Fence was watching Chryse. The irrational dread of Laura’s dream clutched at her stomach. There was something that Fence must not find out; that was what that dream had told her. Fence had intimated to them all there were things Chryse ought not to find out, that they should say as little on any subject as they could get away with. Both these circumstances and all the natural inclinations of her character told Laura to keep her mouth shut. But she thought also of her talk with the unicorns, long ago it seemed now, when they had hinted to her in their cheerful way what might be the consequences of a failure to shout abroad every vision she had.
“Chryse,” said Laura, not caring if it was rude. “What color is Belaparthalion?”
“Red, curdled with black,” said Chryse, readily.
“Somebody’s got him,” said Laura. “I saw him. He’s in a big, glowing golden globe.” She paused to disentangle her tongue, thinking, with a saving lightness, say that five times fast. “In a high room somewhere; a house, I think, not a castle. At least, the walls aren’t stone. And he says, ‘To lie in cold obstruction and to rot.’”
“Does he so?” said Chryse, slowly, and with a very unpleasant intonation. “Melanie’s elder brother said so also.”

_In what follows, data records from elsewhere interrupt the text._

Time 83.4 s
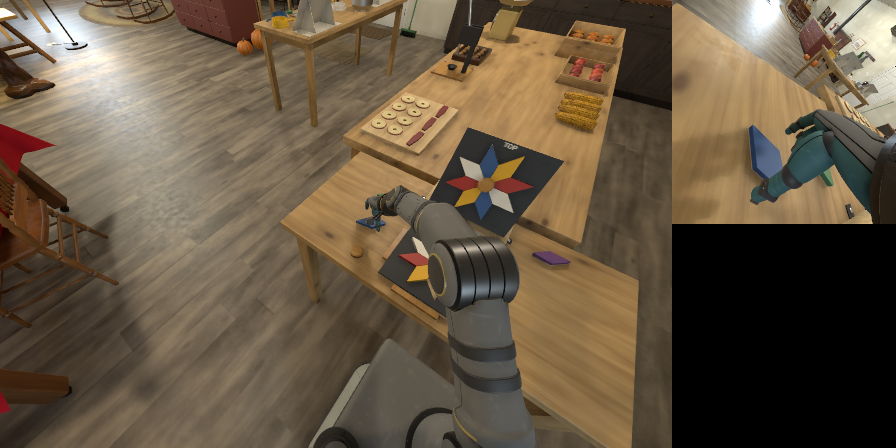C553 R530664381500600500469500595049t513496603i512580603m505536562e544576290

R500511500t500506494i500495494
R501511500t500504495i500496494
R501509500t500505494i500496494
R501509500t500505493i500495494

“Chryse,” said Fence, very gently, “have a care.”
He and Chryse looked at each other, and Celia and Matthew looked at the two of them.
“I know where to seek him,” said Chryse, suddenly. She took four strides for the edge of the clearing, and paused. “I can carry one,” she said.
“Laura?” said Fence. “ ’Twas thy vision.”
It seemed impossible to refuse. Well, Laura thought, it hadn’t killed her last time. She took a step toward Chryse, and considered again. The worst thing about being a coward was the risk that you would choose the wrong moment to stop being one.
“I’ll go if you think I should,” she said to Fence. “But Ellen would like to go; and you, or Matthew, or Celia, might be a lot more use.”
“But not Patrick,” said Patrick; his voice was unperturbed, but he had chosen to say something.
“Send Patrick!” said Ellen. “He’s the one who needs it.”
“Patrick is incorrigible,” said Matthew. “I’ll go, Fence.”
“Lady?” said Fence.
And Chryse, the omnipresent glint of humor magnified and shining like the sun in every syllable, said, “Patrick likes me well. Let him come and be witness.”